To solve the optimization problem described, we will use Gurobi, a powerful solver for linear and mixed-integer programming problems. The problem involves minimizing an objective function subject to several constraints, including bounds on the total usefulness ratings of various items and limitations on their quantities.

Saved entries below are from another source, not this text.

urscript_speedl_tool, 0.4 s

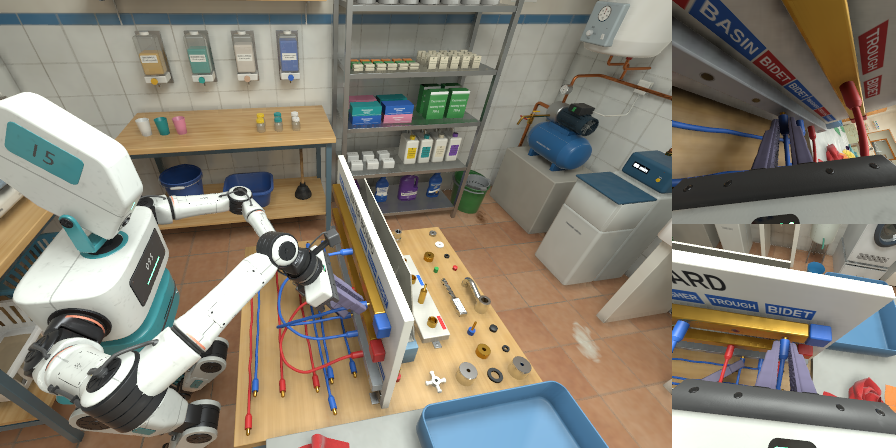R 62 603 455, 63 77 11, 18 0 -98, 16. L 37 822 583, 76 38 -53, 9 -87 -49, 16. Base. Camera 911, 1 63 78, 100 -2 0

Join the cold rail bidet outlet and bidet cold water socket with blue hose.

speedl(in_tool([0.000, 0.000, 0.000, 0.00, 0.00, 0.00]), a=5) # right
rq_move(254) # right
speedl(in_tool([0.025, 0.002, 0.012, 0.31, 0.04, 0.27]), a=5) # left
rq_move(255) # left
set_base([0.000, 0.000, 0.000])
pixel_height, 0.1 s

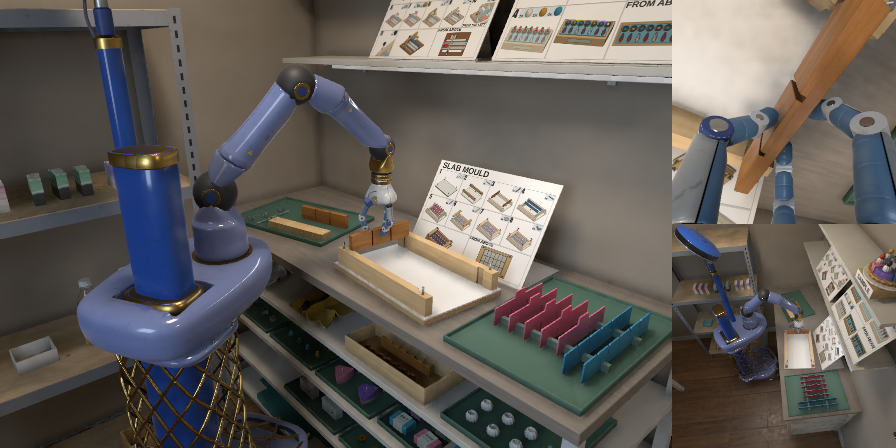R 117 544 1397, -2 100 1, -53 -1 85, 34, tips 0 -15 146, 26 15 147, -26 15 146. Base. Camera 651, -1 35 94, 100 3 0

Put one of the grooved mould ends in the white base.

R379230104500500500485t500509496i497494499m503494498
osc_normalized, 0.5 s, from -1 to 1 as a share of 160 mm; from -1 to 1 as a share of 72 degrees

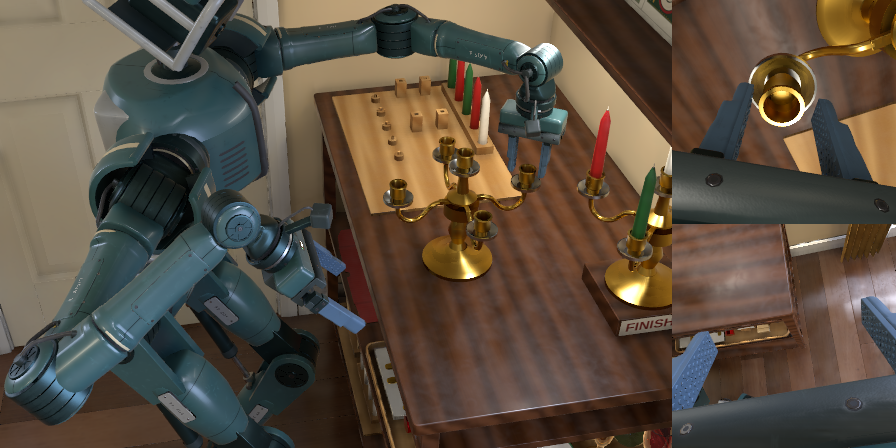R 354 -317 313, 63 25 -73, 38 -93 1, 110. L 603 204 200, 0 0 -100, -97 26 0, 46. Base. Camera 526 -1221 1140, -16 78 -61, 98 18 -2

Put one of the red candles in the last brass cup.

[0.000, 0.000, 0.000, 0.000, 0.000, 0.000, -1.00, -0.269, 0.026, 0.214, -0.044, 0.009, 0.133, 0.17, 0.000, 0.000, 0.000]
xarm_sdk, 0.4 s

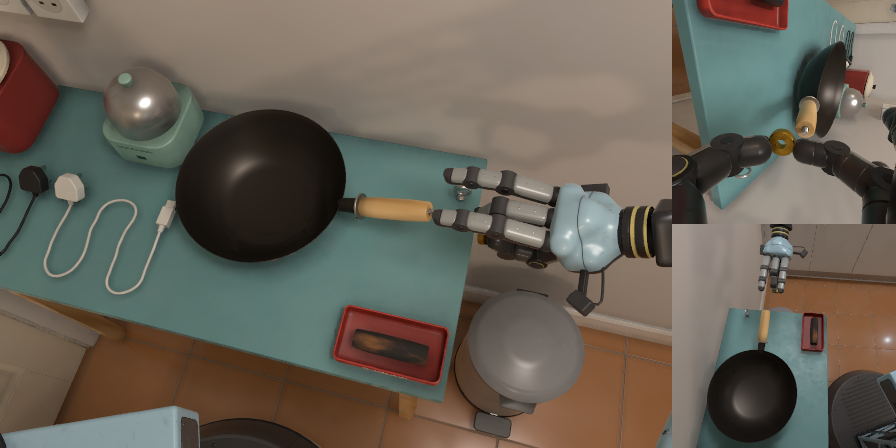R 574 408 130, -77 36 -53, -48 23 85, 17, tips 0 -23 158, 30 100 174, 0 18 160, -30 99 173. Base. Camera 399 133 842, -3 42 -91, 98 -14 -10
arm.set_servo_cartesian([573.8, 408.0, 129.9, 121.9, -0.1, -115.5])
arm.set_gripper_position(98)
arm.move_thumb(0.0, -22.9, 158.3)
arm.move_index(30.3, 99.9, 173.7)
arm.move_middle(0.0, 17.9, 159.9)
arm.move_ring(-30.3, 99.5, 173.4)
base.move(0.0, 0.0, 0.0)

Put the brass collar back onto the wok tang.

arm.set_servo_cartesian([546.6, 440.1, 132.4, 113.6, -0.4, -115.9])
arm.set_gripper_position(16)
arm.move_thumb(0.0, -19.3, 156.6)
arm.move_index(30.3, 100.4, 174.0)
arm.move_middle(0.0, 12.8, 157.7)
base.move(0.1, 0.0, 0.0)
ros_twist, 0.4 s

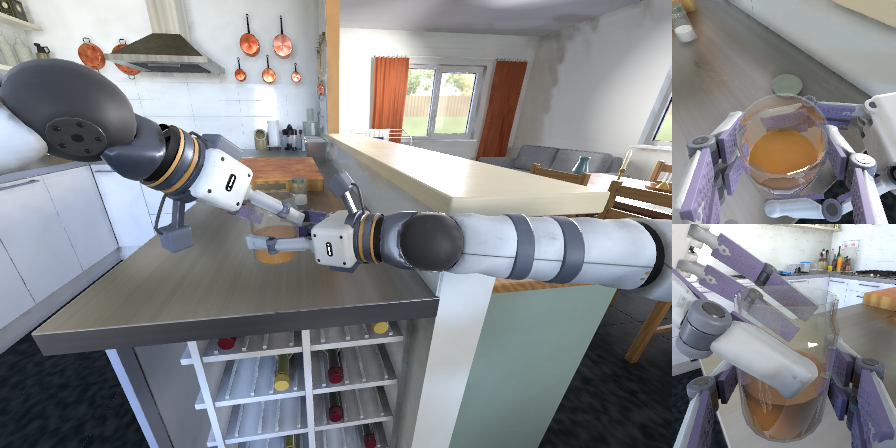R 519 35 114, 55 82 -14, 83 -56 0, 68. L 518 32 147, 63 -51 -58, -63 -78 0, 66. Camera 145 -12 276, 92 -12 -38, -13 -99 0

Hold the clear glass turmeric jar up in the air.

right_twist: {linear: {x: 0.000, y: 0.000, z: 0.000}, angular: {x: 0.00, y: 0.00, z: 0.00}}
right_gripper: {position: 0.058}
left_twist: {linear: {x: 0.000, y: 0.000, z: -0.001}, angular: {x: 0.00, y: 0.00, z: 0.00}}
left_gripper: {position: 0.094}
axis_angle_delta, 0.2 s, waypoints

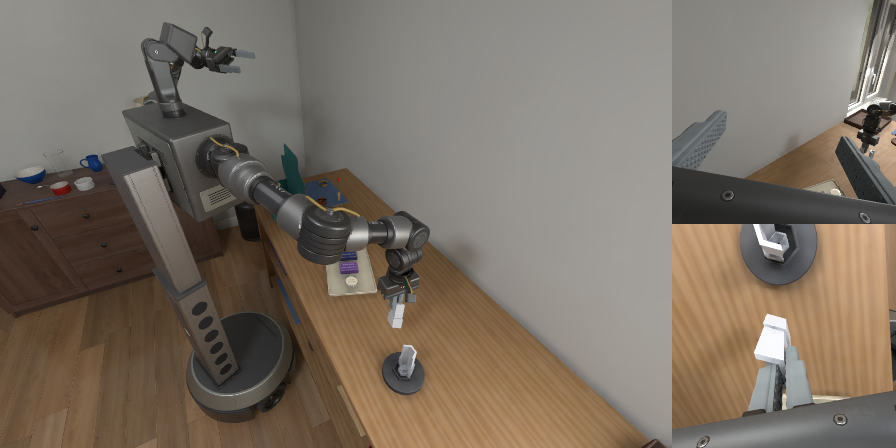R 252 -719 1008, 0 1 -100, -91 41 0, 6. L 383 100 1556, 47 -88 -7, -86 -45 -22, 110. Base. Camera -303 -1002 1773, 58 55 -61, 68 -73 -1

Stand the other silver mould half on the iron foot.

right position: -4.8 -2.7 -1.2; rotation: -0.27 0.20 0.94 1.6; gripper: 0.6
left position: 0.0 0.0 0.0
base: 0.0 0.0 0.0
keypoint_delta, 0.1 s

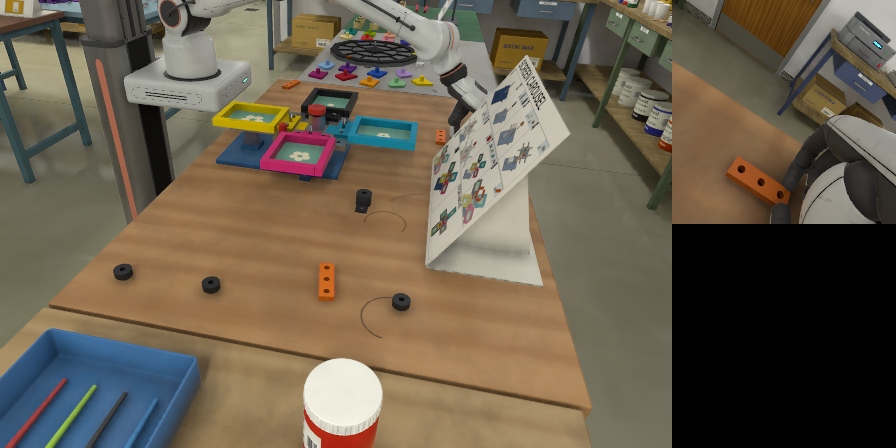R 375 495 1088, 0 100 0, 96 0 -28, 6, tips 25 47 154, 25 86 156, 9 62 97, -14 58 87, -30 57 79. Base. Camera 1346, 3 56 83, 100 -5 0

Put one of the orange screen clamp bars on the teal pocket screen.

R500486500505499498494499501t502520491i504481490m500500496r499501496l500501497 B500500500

The objective function to minimize is: $9x_0 + 8x_1 + 6x_2$, where $x_0$ represents the quantity of cans of coffee, $x_1$ represents the quantity of rubber bands, and $x_2$ represents the quantity of headsets.

Given constraints:
- Usefulness ratings: 17 for cans of coffee, 16 for rubber bands, and 13 for headsets.
- Minimum total usefulness rating from cans of coffee plus rubber bands: 52.
- Minimum total usefulness rating from rubber bands plus headsets: 30.
- Minimum total combined usefulness rating from all items: 40 (specified twice but considered as one constraint).
- Constraint on the combination of cans of coffee and headsets: $6x_0 - 2x_2 \geq 0$.
- Maximum total usefulness rating from rubber bands plus headsets: 157.
- All quantities must be integers.

Here is how we translate these constraints into a Gurobi model:

```python
from gurobipy import *

# Create a model
m = Model("Optimization_Problem")

# Define variables
x0 = m.addVar(vtype=GRB.INTEGER, name="cans_of_coffee")
x1 = m.addVar(vtype=GRB.INTEGER, name="rubber_bands")
x2 = m.addVar(vtype=GRB.INTEGER, name="headsets")

# Objective function: Minimize 9*x0 + 8*x1 + 6*x2
m.setObjective(9*x0 + 8*x1 + 6*x2, GRB.MINIMIZE)

# Constraints
# Minimum total usefulness rating from cans of coffee plus rubber bands
m.addConstr(17*x0 + 16*x1 >= 52, name="usefulness_coffee_rubber")

# Minimum total usefulness rating from rubber bands plus headsets
m.addConstr(16*x1 + 13*x2 >= 30, name="usefulness_rubber_headsets")

# Minimum total combined usefulness rating from all items
m.addConstr(17*x0 + 16*x1 + 13*x2 >= 40, name="total_usefulness_min")

# Constraint on the combination of cans of coffee and headsets
m.addConstr(6*x0 - 2*x2 >= 0, name="coffee_headsets_constraint")

# Maximum total usefulness rating from rubber bands plus headsets
m.addConstr(16*x1 + 13*x2 <= 157, name="usefulness_rubber_headsets_max")

# Solve the model
m.optimize()

# Print solution
if m.status == GRB.OPTIMAL:
    print("Optimal solution found:")
    print(f"cans_of_coffee: {x0.x}")
    print(f"rubber_bands: {x1.x}")
    print(f"headsets: {x2.x}")
    print(f"Objective function value: {m.objVal}")
else:
    print("No optimal solution found")
```

This code defines the optimization problem using Gurobi's Python interface, sets up all the specified constraints, and solves for the minimum of the objective function. The results are then printed out, including the quantities of each item in the optimal solution and the value of the objective function at this solution.